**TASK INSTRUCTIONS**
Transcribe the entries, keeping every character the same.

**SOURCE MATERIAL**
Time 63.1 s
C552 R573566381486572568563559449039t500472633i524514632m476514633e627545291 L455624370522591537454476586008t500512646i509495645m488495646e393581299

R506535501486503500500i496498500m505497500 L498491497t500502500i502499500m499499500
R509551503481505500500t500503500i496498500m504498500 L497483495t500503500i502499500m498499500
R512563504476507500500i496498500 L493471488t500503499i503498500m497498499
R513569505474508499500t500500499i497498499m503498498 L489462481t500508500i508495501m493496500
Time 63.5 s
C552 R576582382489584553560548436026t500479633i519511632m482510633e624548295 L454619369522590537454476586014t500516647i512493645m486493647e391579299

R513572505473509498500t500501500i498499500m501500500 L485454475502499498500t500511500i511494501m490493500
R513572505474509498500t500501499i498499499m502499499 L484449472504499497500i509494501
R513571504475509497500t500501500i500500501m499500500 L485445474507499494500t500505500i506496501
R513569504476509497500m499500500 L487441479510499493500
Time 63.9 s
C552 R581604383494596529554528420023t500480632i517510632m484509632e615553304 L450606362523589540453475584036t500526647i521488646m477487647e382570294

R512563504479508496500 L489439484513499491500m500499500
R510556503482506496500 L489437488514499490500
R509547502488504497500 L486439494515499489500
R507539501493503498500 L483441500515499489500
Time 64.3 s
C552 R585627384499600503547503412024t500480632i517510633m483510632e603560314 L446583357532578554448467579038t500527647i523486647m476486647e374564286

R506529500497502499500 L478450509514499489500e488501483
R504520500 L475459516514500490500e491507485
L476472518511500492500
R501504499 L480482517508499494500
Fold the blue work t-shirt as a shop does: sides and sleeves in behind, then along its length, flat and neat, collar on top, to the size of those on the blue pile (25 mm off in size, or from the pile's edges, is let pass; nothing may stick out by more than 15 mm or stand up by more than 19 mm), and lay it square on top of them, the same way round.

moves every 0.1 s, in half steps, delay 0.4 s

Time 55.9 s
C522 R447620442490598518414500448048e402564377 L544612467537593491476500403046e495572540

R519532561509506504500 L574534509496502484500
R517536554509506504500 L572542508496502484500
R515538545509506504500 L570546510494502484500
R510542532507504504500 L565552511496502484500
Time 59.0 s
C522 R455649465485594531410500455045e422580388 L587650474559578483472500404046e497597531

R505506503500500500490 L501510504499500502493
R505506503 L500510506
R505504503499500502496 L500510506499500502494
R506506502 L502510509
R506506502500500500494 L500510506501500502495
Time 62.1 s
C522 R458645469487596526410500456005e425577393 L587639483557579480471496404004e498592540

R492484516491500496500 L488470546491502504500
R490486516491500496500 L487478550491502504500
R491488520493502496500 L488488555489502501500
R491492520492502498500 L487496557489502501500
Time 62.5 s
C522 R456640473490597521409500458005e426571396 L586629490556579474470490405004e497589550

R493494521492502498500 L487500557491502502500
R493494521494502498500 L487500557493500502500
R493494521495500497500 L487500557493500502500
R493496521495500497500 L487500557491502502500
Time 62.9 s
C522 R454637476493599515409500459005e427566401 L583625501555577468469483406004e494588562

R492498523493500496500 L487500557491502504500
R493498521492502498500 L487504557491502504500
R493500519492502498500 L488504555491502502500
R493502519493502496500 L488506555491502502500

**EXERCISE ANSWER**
Time 63.1 s
C552 R573566381486572568563559449039t500472633i524514632m476514633e627545291 L455624370522591537454476586008t500512646i509495645m488495646e393581299

R506535501486503500500i496498500m505497500 L498491497t500502500i502499500m499499500
R509551503481505500500t500503500i496498500m504498500 L497483495t500503500i502499500m498499500
R512563504476507500500i496498500 L493471488t500503499i503498500m497498499
R513569505474508499500t500500499i497498499m503498498 L489462481t500508500i508495501m493496500
Time 63.5 s
C552 R576582382489584553560548436026t500479633i519511632m482510633e624548295 L454619369522590537454476586014t500516647i512493645m486493647e391579299

R513572505473509498500t500501500i498499500m501500500 L485454475502499498500t500511500i511494501m490493500
R513572505474509498500t500501499i498499499m502499499 L484449472504499497500i509494501
R513571504475509497500t500501500i500500501m499500500 L485445474507499494500t500505500i506496501
R513569504476509497500m499500500 L487441479510499493500
Time 63.9 s
C552 R581604383494596529554528420023t500480632i517510632m484509632e615553304 L450606362523589540453475584036t500526647i521488646m477487647e382570294

R512563504479508496500 L489439484513499491500m500499500
R510556503482506496500 L489437488514499490500
R509547502488504497500 L486439494515499489500
R507539501493503498500 L483441500515499489500
Time 64.3 s
C552 R585627384499600503547503412024t500480632i517510633m483510632e603560314 L446583357532578554448467579038t500527647i523486647m476486647e374564286

R506529500497502499500 L478450509514499489500e488501483
R504520500 L475459516514500490500e491507485
L476472518511500492500
R501504499 L480482517508499494500
Fold the blue work t-shirt as a shop does: sides and sleeves in behind, then along its length, flat and neat, collar on top, to the size of those on the blue pile (25 mm off in size, or from the pile's edges, is let pass; nothing may stick out by more than 15 mm or stand up by more than 19 mm), and lay it square on top of them, the same way round.

moves every 0.1 s, in half steps, delay 0.4 s

Time 55.9 s
C522 R447620442490598518414500448048e402564377 L544612467537593491476500403046e495572540

R519532561509506504500 L574534509496502484500
R517536554509506504500 L572542508496502484500
R515538545509506504500 L570546510494502484500
R510542532507504504500 L565552511496502484500
Time 59.0 s
C522 R455649465485594531410500455045e422580388 L587650474559578483472500404046e497597531

R505506503500500500490 L501510504499500502493
R505506503 L500510506
R505504503499500502496 L500510506499500502494
R506506502 L502510509
R506506502500500500494 L500510506501500502495
Time 62.1 s
C522 R458645469487596526410500456005e425577393 L587639483557579480471496404004e498592540

R492484516491500496500 L488470546491502504500
R490486516491500496500 L487478550491502504500
R491488520493502496500 L488488555489502501500
R491492520492502498500 L487496557489502501500
Time 62.5 s
C522 R456640473490597521409500458005e426571396 L586629490556579474470490405004e497589550

R493494521492502498500 L487500557491502502500
R493494521494502498500 L487500557493500502500
R493494521495500497500 L487500557493500502500
R493496521495500497500 L487500557491502502500
Time 62.9 s
C522 R454637476493599515409500459005e427566401 L583625501555577468469483406004e494588562

R492498523493500496500 L487500557491502504500
R493498521492502498500 L487504557491502504500
R493500519492502498500 L488504555491502502500
R493502519493502496500 L488506555491502502500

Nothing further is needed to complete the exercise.